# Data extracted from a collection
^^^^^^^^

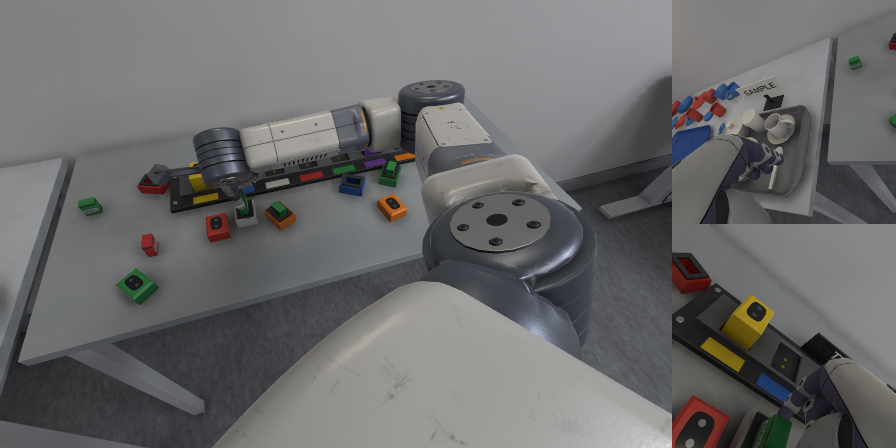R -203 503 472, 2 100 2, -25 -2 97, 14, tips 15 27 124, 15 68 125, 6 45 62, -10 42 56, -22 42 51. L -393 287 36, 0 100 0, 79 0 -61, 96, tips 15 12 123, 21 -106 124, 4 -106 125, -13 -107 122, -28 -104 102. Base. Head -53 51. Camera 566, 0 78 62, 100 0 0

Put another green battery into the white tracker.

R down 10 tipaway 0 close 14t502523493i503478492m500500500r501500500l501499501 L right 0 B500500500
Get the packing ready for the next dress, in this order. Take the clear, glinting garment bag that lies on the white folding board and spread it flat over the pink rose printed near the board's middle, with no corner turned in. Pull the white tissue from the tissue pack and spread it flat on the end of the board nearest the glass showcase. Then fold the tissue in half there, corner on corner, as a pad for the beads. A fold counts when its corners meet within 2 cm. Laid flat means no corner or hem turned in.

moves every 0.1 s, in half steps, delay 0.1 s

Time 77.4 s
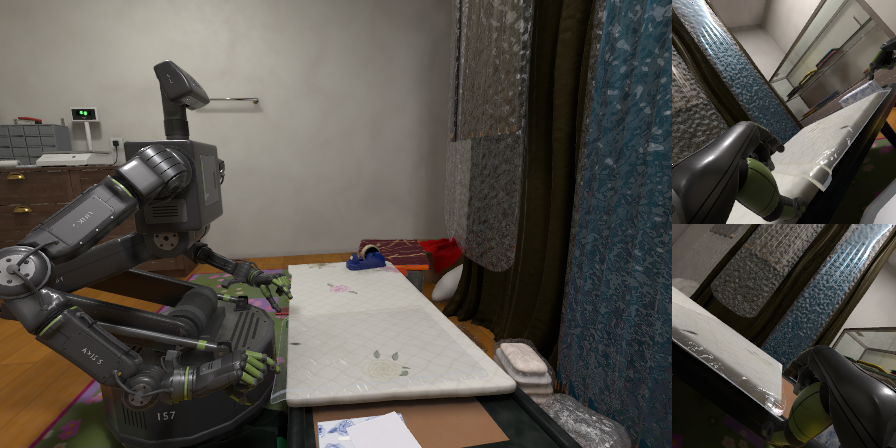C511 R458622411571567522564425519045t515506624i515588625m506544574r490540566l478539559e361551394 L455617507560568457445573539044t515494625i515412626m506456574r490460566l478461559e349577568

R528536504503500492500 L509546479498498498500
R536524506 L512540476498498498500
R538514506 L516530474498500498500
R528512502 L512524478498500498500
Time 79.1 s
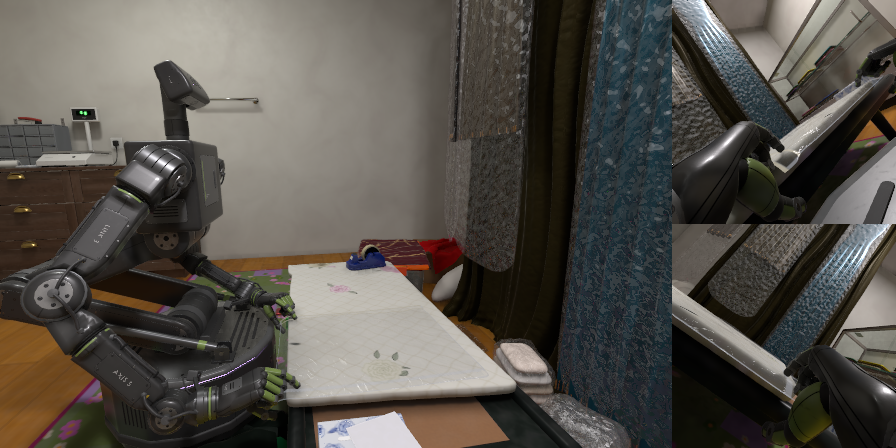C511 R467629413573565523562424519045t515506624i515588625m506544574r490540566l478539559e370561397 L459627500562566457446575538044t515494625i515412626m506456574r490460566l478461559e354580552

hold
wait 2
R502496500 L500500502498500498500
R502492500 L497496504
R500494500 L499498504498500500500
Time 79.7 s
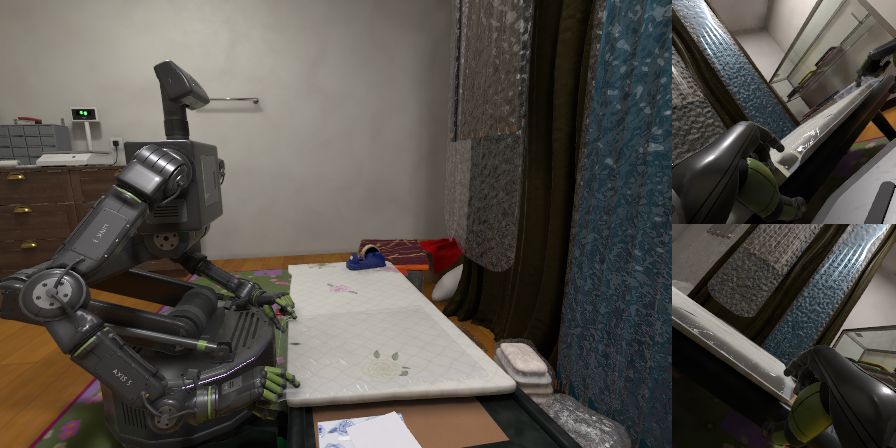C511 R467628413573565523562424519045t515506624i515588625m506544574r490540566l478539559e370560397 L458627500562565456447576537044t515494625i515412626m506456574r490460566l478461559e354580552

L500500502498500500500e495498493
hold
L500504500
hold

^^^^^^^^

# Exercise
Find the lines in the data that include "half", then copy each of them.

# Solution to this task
Get the packing ready for the next dress, in this order. Take the clear, glinting garment bag that lies on the white folding board and spread it flat over the pink rose printed near the board's middle, with no corner turned in. Pull the white tissue from the tissue pack and spread it flat on the end of the board nearest the glass showcase. Then fold the tissue in half there, corner on corner, as a pad for the beads. A fold counts when its corners meet within 2 cm. Laid flat means no corner or hem turned in.
moves every 0.1 s, in half steps, delay 0.1 s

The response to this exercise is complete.